„Unser Hund liebt unser Baby, deswegen „küsst“ er es immer“. Diese und ähnlich Aussagen höre ich häufig. Aber ist es wirklich so? Möchte der Hund seine Liebe und Zuneigung ausdrücken oder doch eher erreichen, dass das kleine menschliche Wesen auf Abstand geht?
Der Glaube, dass der Hund das Baby oder Kleinkind immer aus purer Zuneigung abschleckt, kann fatale Folgen haben! Nicht immer möchte der Hund über das Küssen seine Zuneigung ausdrücken.
Wie erkenne ich aber welche Intention hinter einem feuchten Hundekuss steckt?
Hundesprache ist komplex und nicht immer einfach zu entschlüsseln. Wenn ich aber weiß, worauf ich in der Interaktion zwischen Kindern und Hunden achten sollte und mit welchen körpersprachlichen Signalen mein Hund mir mitteilen möchte, dass er sich unwohl fühlt, ist einer großer Schritt in Richtung Kind-und-Hund-Sicherheit getan.

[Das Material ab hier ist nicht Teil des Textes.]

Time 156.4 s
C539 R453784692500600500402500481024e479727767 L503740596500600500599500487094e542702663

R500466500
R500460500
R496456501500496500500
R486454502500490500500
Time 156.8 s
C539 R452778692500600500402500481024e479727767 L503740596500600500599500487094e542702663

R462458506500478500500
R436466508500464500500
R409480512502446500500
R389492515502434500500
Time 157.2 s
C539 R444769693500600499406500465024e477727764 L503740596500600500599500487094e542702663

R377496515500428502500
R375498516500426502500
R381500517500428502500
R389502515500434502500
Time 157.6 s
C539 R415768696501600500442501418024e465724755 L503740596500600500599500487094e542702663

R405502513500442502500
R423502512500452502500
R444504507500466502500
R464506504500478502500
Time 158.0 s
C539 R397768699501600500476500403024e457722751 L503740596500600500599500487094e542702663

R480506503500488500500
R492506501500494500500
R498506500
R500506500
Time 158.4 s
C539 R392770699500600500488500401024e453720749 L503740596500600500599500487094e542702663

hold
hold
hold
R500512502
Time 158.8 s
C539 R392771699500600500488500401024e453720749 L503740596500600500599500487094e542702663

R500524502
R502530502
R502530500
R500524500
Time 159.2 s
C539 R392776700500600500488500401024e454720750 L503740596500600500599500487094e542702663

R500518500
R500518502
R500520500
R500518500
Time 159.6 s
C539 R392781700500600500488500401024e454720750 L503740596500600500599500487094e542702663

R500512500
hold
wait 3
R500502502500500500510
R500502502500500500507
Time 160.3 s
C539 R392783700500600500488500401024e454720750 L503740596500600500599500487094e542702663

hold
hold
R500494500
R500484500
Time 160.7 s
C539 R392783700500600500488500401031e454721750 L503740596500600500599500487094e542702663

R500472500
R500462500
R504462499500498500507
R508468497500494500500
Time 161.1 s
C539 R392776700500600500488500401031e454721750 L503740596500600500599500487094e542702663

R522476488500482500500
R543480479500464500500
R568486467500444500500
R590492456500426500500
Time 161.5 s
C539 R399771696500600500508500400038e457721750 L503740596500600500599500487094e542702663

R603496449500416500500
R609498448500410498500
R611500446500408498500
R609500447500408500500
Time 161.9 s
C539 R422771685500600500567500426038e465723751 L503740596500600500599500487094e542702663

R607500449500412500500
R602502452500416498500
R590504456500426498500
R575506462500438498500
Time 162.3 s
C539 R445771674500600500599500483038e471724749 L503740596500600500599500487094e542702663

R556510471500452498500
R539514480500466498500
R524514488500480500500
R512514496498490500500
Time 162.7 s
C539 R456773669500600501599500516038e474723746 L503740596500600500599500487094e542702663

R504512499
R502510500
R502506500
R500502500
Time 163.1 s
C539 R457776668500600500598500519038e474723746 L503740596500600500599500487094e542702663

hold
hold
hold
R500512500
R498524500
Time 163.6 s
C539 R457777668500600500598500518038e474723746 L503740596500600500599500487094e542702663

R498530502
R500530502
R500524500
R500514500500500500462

Jennifer Shryock, Family Paws Parent Education, hat beobachtet, dass eine bestimmte Art des Gesicht Leckens anscheinend dazu dient, die Distanz zum Beleckten zu erhöhen. „Kiss to dismiss“ Ihre These ist noch nicht wissenschaftlich erforscht, aber dennoch ist sie sehr hilfreich im Umgang und Zusammenleben von Kindern und Hunden.
Lecken ist für Hunde ein wichtiges Mittel zur Verständigung. Eine Hundemama zeigt über das Ablecken ihrer Welpen ihren Kleinen ihre Zuwendung und Zärtlichkeit. Auch im weiteren Hundeleben bleibt das „Ablecken“ immer ein wichtiger Bestandteil des sozialen Miteinanders – und das nicht nur unter Hunden, sondern auch im Kontakt mit uns Menschen.
Durch Schnauzenlecken kann aber auch beschwichtigendes Verhalten gezeigt werden. Wenn ein Hund die Individualdistanz eines anderen unterschreitet, wird er durch Schnauzenlecken freundlich besänftigt, um Konflikte zu vermeiden.
Auch im Kontakt mit uns Menschen setzt der Hund seine Zunge ein. Wichtig ist immer, die Gesamtsituation und die Körpersprache des Hundes zu beobachten. In welcher Situation befindet sich der Hund? Was könnte seine Intention sein?
Der Hund möchte seine Zuneigung ausdrücken
Das Lecken wird als freundliche Begrüßung oder als Zeichen der Zuneigung eingesetzt.
- Körperschwerpunkt zum Kind hin
- Augen nicht weit geöffnet oder zusammengekniffen
- Keine angelegten Ohren
- Rute nicht eingezogen
Der Hund beschwichtigt und möchte mehr Abstand
Das „Küsschen geben“ wird als Geste eingesetzt, um seinem Gegenüber mitzuteilen, dass die eigene Individualdistanz unterschritten ist. Der Hund fühlt sich unwohl und bittet freundlich um mehr Abstand. Vor allem in der Interaktion mit kleinen Kindern, kann man oft beobachten, dass der Hund dem Kleinkind durchs Gesicht schleckt. Häufig in Situationen, in denen der Hund körperlich eingeschränkt wird und sich bedrängt fühlt.
- Körperschwerpunkt vom Kind weg
- Augen weit geöffnet (Wahlaugen)
- Ohren angelegt
- Glatte Stirnhaut
- Meist hektisches Lecken
Kinder drücken ihre Zuneigung zum Hund gerne körperlich aus. Für unsere Hunde ist diese Art des Liebesbeweises eher unangenehm. Ein Hund der körperlich eingeschränkt wird, (Baby krabbelt in Hundekorb, Kleinkind schlingt eng die Arme um Hundehals) und nicht flüchten kann, wird wahrscheinlich „Distanzschlecken“ zeigen, um sein Gegenüber freundlich um Abstand zu bitten. Es gibt auch diejenigen Fellnasen, die ausharren und hoffen, dass die unangenehme Situation schnell vorbei geht. Damit einem Hundekuss kein Beißvorfall folgt, ist es so unglaublich wichtig, dass Eltern immer Kind-Hund-Interaktionen begleiten und intervenieren, wenn der Hund sich unwohl fühlt, bevor er sich wiederholen muss und die Situation selbständig und aktiv über einen Biss regelt.
Lecken ist also eine natürliche Verhaltensweise unserer Hunde und Hundeküsse können aus unterschiedlichster Intention gezeigt werden. Wer auf die Körpersprache seines Hundes achtet und die gesamte Situation im Auge behält, wird lernen, Situationen besser einschätzen zu können.